Se a memória não me trai (coisa frequente) Orwell, no final do seu Homenagem à Catalunha avertia para a parcialidade da sua visão dos factos, não porque fossem falseados, mas porque apenas tinha visto uma parte do conflito; aquela parte possível a partir do lado pelo qual combateu. Li no início de Janeiro do ano passado – numa espera prolongada no aeroporto de Brasília – o relato histórico da participação de voluntários noruegueses na Guerra Civil espanhola, com as histórias das jornalistas nórdicas que acompanharam o conflito. Gerda Grepp (a primeira a chegar nos meses finais de 36), a sueca Barbro Alving do Dagens Nyeter, e a que (erradamente), se atribui a fama de primeira norueguesa no terreno: Lise Lindgbaek, do Dagbladet.

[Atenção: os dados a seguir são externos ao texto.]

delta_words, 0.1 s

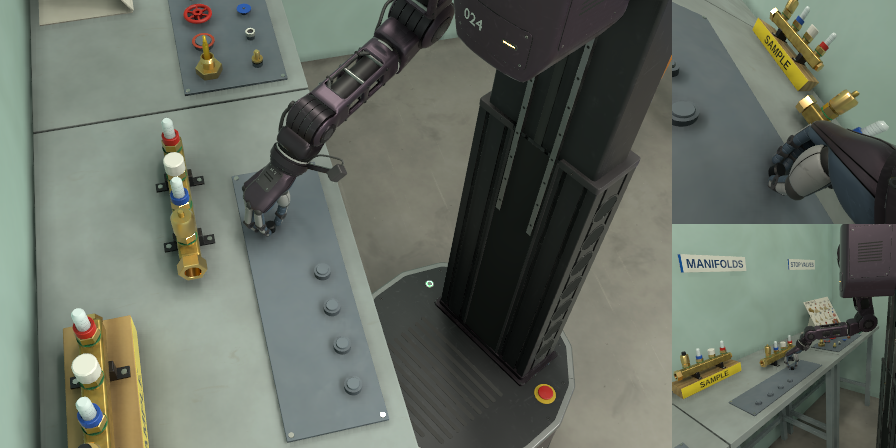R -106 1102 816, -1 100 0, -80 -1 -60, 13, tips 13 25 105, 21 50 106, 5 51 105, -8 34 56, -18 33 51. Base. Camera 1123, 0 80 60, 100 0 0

Grepp chegou a Barcelona no Outono de 36, tendo daí seguido para Madrid para presenciar os primeiros bombardeamentos aéreos da cidade por parte dos alemães; e observar que estava perante assassínio massivo, não já apenas a guerra no sentido convencional.

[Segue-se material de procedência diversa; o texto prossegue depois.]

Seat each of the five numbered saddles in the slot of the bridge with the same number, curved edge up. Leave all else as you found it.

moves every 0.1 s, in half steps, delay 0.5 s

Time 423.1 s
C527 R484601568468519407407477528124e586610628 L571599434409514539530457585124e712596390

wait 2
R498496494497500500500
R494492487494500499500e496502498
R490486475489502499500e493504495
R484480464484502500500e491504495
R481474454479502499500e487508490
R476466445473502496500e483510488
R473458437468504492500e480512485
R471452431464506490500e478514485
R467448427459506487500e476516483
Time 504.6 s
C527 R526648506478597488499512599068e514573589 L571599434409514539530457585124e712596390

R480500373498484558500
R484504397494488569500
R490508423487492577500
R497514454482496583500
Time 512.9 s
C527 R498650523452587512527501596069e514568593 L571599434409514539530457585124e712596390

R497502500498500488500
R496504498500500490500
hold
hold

Mas a repórter nórdica não se impressionaria apenas com os excessos da parte franquista e seus aliados internacionais. Ficaria impressionada também, em Cuenca, ao ouvir o relato do terror e dos métodos usados para com os opositores ao regime republicano.

No início do ano seguinte (1937) Grepp voltaria a Espanha e a Madrid para viajar desta vez para sul na companhia de Arthur Kloester tendo quase assistido à queda da cidade de Málaga nos 10 dias que passou na companhia de Kloester. Não assistiu à prisão deste, ocorrida a 7 de Fevereiro de 1937, porque Kloester tratou de a pôr em segurança – na única estrada de fuga aberta na altura – antes de ele próprio voltar novamente para Málaga e ser aprisionado.

Abaixo a foto de Gerda Grepp, a sua credencial de correspondente estrangeira, e uma reprodução de um seu artigo.

Sem a tentação da graçola fácil (a expensas da memória e do destino trágico de jovens idealistas que de toda a parte da Europa acorreram a Espanha pressentindo que o futuro do seu século se jogava já ali) ao ler a história destas jornalistas nórdicas que não tiveram pejo de mergulhar nos cenários de guerra, deparo com esta foto de soldados que voltam do banho perto de Valência e é impossível resistir a pensar se a foto teria sido tirada por uma repórter feminina. Neste caso, teríamos duas visões opostas da guerra; segundo a ideologia, e segundo o género. Infelizmente, não há outra indicação que não a de que a foto faz parte do arquivo do Movimento Trabalhista.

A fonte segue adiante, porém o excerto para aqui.